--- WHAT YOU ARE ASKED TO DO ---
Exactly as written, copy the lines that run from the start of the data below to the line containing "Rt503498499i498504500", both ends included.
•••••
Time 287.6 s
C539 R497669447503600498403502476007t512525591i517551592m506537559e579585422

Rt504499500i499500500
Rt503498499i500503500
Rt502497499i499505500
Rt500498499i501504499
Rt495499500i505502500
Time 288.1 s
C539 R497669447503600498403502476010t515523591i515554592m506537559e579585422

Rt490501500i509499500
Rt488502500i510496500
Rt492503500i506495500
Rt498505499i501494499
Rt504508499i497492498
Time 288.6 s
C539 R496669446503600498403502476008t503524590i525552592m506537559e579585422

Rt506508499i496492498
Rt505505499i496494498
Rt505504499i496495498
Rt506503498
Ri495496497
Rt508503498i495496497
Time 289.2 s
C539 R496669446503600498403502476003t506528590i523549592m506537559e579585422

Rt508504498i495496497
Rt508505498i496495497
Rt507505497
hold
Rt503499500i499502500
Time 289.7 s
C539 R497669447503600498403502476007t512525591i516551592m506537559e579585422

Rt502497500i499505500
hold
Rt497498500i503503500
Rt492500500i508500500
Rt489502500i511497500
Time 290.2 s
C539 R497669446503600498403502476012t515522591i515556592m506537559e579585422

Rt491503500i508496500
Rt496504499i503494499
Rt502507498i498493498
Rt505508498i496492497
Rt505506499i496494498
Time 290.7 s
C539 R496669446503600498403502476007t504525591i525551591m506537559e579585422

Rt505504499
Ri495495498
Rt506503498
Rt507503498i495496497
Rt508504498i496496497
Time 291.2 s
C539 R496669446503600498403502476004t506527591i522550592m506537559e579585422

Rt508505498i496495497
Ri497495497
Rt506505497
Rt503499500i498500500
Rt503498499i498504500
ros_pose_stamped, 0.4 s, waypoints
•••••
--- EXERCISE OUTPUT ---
Time 287.6 s
C539 R497669447503600498403502476007t512525591i517551592m506537559e579585422

Rt504499500i499500500
Rt503498499i500503500
Rt502497499i499505500
Rt500498499i501504499
Rt495499500i505502500
Time 288.1 s
C539 R497669447503600498403502476010t515523591i515554592m506537559e579585422

Rt490501500i509499500
Rt488502500i510496500
Rt492503500i506495500
Rt498505499i501494499
Rt504508499i497492498
Time 288.6 s
C539 R496669446503600498403502476008t503524590i525552592m506537559e579585422

Rt506508499i496492498
Rt505505499i496494498
Rt505504499i496495498
Rt506503498
Ri495496497
Rt508503498i495496497
Time 289.2 s
C539 R496669446503600498403502476003t506528590i523549592m506537559e579585422

Rt508504498i495496497
Rt508505498i496495497
Rt507505497
hold
Rt503499500i499502500
Time 289.7 s
C539 R497669447503600498403502476007t512525591i516551592m506537559e579585422

Rt502497500i499505500
hold
Rt497498500i503503500
Rt492500500i508500500
Rt489502500i511497500
Time 290.2 s
C539 R497669446503600498403502476012t515522591i515556592m506537559e579585422

Rt491503500i508496500
Rt496504499i503494499
Rt502507498i498493498
Rt505508498i496492497
Rt505506499i496494498
Time 290.7 s
C539 R496669446503600498403502476007t504525591i525551591m506537559e579585422

Rt505504499
Ri495495498
Rt506503498
Rt507503498i495496497
Rt508504498i496496497
Time 291.2 s
C539 R496669446503600498403502476004t506527591i522550592m506537559e579585422

Rt508505498i496495497
Ri497495497
Rt506505497
Rt503499500i498500500
Rt503498499i498504500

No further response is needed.